The matching method preferably further comprises writing at least one of the following types of data to a data log, and storing the data log on the first computer: an execution result, a unique sequence number, a unique process number, a first checksum and a first completion code. The asynchronous mode preferably also includes reading the data log and, if there is any new data in the data log which has not been transferred to the second computer, transferring those new data to the second computer. This data log may be read periodically and new data can be transferred to the second computer automatically. Furthermore, the unique sequence numbers corresponding to requests which have been successfully executed on the second computer may be transferred to the first computer so that these unique sequence numbers and the data corresponding thereto can be deleted from the data log. This is known as “flushing”, and ensures that all requests that are executed successfully on the first computer are also completed successfully on the backup computer.
The data log may be a data file, a memory-mapped file, or simply a chunk of computer memory.
In either mode, where the request is an I/O instruction or an inter-process request, the matching method may further comprise comparing the first checksum with the second checksum. Also, the first completion code may be compared with the second completion code. If either (or both) do not match, a notification of a fault condition may be sent. These steps enable the first computer to tell whether its status configuration matches that of the second (backup) computer and, if it does not match, the backup computer can take the place of the first computer if necessary.
Furthermore, the first checksum and/or first completion code may be encapsulated in a message, and this message may be transferred to the first computer prior to carrying out the comparing step. Again, this encapsulating step provides the advantage of being able to combine multiple checksums and/or completion codes in a single message, so that transfer of information between the two computers is minimised.
The matching method may further comprise synchronising data on the first and second computers prior to receiving the plurality of requests at both the first and second computers, the synchronisation step comprising: reading a data portion from the first computer; assigning a coordinating one of the unique sequence numbers to the data portion; transmitting the data portion with the co-ordinating sequence number from the first computer to the second computer; storing the received data portion to the second computer, using the coordinating sequence number to determine when to implement the storing step; repeating the above steps until all of the data portions of the first computer have been written to the second computer, the use of the coordinating sequence numbers ensuring that the data portions stored on the second computer are in the same order as the data portions read from the first computer.
The matching method may further comprise receiving a request to update the data on both the first and second computers, and only updating those portions of data which have been synchronised on the first and second computers. Thus, the status configuration of the first and second computers do not become mismatched when the updating and matching steps are carried out simultaneously.
According to another aspect of the invention there is provided a method of synchronising data on both a primary computer and a backup computer which may be carried out independently of the matching method.
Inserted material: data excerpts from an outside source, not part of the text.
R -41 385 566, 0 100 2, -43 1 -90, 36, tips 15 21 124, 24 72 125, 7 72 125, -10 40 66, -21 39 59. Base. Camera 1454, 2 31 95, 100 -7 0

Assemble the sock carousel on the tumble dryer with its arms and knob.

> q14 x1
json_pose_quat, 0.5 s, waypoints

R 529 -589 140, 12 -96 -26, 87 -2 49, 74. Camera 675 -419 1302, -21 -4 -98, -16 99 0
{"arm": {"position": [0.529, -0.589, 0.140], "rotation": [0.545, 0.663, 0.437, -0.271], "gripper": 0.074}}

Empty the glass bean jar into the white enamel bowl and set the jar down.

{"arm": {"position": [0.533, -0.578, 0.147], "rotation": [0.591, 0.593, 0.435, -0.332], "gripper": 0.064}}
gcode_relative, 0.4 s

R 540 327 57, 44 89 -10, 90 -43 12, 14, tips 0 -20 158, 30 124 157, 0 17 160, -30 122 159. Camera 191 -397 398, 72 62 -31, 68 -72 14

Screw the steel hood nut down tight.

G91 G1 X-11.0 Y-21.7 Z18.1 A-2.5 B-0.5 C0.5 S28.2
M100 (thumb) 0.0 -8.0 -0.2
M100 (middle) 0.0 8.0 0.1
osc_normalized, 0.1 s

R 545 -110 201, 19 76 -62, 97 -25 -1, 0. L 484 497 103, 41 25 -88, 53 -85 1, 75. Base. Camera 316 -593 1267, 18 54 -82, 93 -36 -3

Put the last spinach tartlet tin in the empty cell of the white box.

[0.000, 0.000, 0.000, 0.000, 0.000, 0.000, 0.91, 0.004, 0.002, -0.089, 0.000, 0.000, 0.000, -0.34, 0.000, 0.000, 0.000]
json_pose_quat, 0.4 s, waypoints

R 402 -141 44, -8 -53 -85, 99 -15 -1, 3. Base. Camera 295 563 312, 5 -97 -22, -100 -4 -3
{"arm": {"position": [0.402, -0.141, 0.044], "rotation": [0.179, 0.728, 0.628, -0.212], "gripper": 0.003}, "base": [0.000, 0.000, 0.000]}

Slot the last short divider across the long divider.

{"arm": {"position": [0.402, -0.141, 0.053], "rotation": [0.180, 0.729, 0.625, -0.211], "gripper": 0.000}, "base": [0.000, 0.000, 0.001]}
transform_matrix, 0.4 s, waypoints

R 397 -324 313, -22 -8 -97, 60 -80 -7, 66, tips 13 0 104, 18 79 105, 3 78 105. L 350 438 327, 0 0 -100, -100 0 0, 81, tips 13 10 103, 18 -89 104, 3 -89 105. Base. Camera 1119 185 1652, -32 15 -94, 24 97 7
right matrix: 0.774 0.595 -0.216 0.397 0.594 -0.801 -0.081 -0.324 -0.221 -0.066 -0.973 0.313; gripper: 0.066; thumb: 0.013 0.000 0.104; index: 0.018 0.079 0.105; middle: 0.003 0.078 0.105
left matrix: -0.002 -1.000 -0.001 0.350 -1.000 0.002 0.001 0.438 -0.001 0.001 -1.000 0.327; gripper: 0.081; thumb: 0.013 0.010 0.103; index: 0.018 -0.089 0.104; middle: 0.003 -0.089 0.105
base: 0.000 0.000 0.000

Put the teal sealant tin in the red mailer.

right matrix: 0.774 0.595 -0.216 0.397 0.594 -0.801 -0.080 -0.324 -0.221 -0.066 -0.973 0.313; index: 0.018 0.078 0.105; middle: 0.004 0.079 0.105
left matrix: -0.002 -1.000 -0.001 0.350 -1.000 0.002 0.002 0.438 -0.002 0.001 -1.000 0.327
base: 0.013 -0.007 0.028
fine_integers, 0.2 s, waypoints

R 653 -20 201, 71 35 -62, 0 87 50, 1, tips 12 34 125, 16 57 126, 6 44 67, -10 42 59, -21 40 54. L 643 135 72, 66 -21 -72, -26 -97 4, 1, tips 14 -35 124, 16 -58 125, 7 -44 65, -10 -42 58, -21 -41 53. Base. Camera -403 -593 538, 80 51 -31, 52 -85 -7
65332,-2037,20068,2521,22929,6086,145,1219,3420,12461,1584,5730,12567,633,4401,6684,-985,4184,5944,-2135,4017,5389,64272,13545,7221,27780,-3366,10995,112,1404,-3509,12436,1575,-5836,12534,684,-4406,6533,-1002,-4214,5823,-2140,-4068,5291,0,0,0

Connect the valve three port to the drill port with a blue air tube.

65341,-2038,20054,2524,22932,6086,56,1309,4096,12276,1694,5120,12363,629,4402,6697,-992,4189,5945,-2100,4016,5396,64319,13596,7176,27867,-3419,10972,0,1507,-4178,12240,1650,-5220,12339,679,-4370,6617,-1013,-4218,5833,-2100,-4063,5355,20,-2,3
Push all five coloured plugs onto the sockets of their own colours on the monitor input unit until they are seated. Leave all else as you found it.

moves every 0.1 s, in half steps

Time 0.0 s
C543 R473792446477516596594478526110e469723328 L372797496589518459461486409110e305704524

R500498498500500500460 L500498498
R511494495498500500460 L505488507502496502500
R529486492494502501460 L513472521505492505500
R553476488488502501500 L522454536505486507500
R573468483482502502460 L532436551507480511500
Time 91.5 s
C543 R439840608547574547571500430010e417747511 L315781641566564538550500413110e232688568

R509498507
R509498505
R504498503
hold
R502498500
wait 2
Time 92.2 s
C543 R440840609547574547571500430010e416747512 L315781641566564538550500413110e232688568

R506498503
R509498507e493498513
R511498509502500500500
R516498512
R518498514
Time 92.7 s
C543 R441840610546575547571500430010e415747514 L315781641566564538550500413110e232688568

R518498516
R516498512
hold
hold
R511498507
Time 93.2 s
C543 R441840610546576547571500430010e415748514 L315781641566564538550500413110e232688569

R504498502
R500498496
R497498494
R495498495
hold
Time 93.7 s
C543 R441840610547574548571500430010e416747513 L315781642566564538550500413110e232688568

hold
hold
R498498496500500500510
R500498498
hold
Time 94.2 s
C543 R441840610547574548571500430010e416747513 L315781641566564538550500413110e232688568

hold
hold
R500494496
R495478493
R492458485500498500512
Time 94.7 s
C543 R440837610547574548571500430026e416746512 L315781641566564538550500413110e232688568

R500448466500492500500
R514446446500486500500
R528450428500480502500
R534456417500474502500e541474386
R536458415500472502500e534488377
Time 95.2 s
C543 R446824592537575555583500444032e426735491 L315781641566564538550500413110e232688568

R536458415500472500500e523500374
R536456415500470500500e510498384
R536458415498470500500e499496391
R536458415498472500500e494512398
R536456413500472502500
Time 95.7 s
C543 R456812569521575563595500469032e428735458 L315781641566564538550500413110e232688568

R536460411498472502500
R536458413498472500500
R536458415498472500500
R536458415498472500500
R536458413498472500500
The synchronising method comprises: reading a data portion from the first computer; assigning a unique sequence number to the data portion; transmitting the data portion and its corresponding unique sequence number from the first computer to the second computer; storing the received data portion to the second computer, using the unique sequence number to determine when to implement the storing step; repeating the above steps until all of the data portions of the first computer have been stored at the second computer, the use of the unique sequence numbers ensuring that the data portions stored on the second computer are in the same order as the data portions read from the first computer.
The matching method may further comprise verifying data on both the first and second computers, the verification step comprising: reading a first data portion from the first computer; assigning a coordinating one of the unique sequence numbers to the first data portion; determining a first characteristic of the first data portion; assigning the transmitted co-ordinating sequence number to a corresponding second data portion to be read from the second computer; reading a second data portion from the second computer, using the co-ordinating sequence number to determine when to implement the reading step; determining a second characteristic of the second data portion; comparing the first and second characteristics to verify that the first and second data portions are the same; and repeating the above steps until all of the data portions of the first and second computers have been compared.
According to a further aspect of the invention there is provided a method of verifying data on both a primary computer and a backup computer which may be carried out independently of the matching method. The verification method comprises: reading a first data portion from the first computer; assigning a unique sequence number to the first data portion; determining a first characteristic of the first data portion; transmitting the unique sequence number to the second computer; assigning the received sequence number to a corresponding second data portion to be read from the second computer; reading a second data portion from the second computer, using the sequence number to determine when to implement the reading step; determining a second characteristic of the second data portion; comparing the first and second characteristics to verify that the first and second data portions are the same; and repeating the above steps until all of the data portions of the first and second computers have been compared.
According to a yet further aspect of the invention there is provided a system for matching the status configuration of a first computer with the status configuration of a second (backup) computer, the system comprising: request management means arranged to execute a plurality of requests on both the first and the second computers; sequencing means for assigning a unique sequence number to each request received at the first computer in the order in which the requests are received and to be executed on the first computer; transfer means for transferring the unique sequence numbers from the first computer to the second computer; and ordering means for assigning each sequence number to a corresponding one of the plurality of requests received at the second computer such that the requests can be executed on the second computer in the same order as that on the first computer.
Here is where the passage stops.